4.3. Incident Management System

How Grafana OnCall Works, Source: Grafana

In the Kubernetes environment, DeSpread Labs not only thoroughly monitors system metrics using the PLG stack but also operates a systematic incident management process based on it. When specific system metrics exceed predefined thresholds based on the collected data, Grafana On-Call automatically triggers alarms, and incident management proceeds in stages.

  1. Initial Alarm via Slack: In the first stage, when system metrics exceed thresholds, Grafana On-Call immediately sends an alarm message to the Slack group channel. This allows all relevant team members to recognize the issue in real-time and initiate initial responses. Thanks to Slack's real-time notification feature, team members can quickly discuss the issue and take necessary actions.
  2. Escalation to SMS Alerts: If the issue is not resolved or the situation worsens after the alarm delivered via Slack, Grafana On-Call sends text messages to relevant team members according to the rules set for the next stage.

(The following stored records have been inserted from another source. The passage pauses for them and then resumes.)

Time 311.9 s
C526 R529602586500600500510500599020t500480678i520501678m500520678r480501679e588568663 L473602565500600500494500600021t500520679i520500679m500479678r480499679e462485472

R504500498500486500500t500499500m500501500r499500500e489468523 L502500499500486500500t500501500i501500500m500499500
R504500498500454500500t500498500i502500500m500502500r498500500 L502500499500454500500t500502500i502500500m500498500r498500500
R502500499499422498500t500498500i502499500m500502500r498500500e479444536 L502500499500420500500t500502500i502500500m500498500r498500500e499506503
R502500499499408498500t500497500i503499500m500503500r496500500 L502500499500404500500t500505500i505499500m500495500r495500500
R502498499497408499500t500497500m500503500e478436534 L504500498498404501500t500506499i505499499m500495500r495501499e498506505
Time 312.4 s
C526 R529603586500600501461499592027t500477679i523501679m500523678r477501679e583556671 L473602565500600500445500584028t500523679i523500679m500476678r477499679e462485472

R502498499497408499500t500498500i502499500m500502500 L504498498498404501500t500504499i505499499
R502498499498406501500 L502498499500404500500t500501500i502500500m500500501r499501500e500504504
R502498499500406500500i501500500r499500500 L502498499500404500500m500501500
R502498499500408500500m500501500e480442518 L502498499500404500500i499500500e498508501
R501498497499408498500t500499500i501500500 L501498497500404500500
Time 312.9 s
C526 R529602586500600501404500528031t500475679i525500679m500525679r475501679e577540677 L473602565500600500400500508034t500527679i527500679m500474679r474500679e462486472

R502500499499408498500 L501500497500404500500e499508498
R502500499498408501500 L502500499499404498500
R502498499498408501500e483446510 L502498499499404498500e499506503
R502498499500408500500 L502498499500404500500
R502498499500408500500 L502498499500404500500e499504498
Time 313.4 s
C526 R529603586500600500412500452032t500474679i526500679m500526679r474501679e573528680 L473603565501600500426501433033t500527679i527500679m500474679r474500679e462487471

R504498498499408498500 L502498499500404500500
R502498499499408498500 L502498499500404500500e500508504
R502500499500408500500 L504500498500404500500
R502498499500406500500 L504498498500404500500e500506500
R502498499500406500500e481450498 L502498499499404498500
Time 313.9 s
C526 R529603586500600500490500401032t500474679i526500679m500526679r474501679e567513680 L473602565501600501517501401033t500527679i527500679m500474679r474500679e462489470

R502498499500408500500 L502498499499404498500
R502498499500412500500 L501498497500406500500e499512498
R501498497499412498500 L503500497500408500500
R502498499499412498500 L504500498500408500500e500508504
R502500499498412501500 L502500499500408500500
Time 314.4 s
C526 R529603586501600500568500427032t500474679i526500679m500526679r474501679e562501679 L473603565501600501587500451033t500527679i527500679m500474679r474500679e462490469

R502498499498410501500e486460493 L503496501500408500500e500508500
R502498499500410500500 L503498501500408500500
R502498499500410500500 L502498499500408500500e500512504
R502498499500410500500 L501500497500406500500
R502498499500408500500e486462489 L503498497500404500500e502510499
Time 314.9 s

This stage emphasizes the urgency of the issue and serves as a complementary role to ensure that team members who missed the Slack notification can quickly become aware of the situation.
  3. Final Response via Phone Alerts: If the issue remains unresolved, Grafana On-Call directly notifies team members of the incident through phone alerts as the final stage. This stage is a measure for the most severe situations, ensuring that all team members are aware of the issue and can take immediate action. Phone alerts maximize the emphasis on the urgency of the situation, prompting immediate action.

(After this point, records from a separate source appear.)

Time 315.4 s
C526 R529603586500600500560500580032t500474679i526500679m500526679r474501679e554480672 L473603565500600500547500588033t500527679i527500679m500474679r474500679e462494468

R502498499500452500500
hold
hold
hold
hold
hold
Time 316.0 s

In this way, DeSpread Labs has established a systematic alarm and incident management system based on data collected through the Kubernetes PLG stack. By actively responding until the issue is resolved through staged Slack, text message, and phone alerts, service stability is maintained, and the impact of incidents is minimized.

5. Conclusion

Recently, DeSpread Labs has been continuously modernizing its environment, such as adopting Kubernetes and improving development and operation environments to keep pace with the rapid growth of the organization.

Through this, we have efficiently managed the CI/CD pipeline, simplified application deployment using ArgoCD and Helm Charts, and secured system flexibility and scalability. Additionally, by establishing real-time monitoring and a systematic incident management system through the PLG stack (Promtail, Loki, Grafana), we have significantly enhanced service stability and reliability.

These efforts have allowed our team to increase development productivity, reduce operational complexity, and establish a solid foundation for providing stable services. We hope that this case study serves as a useful reference for other organizations considering adopting Kubernetes to keep up with rapid organizational growth or to improve development productivity. With that, we conclude this article.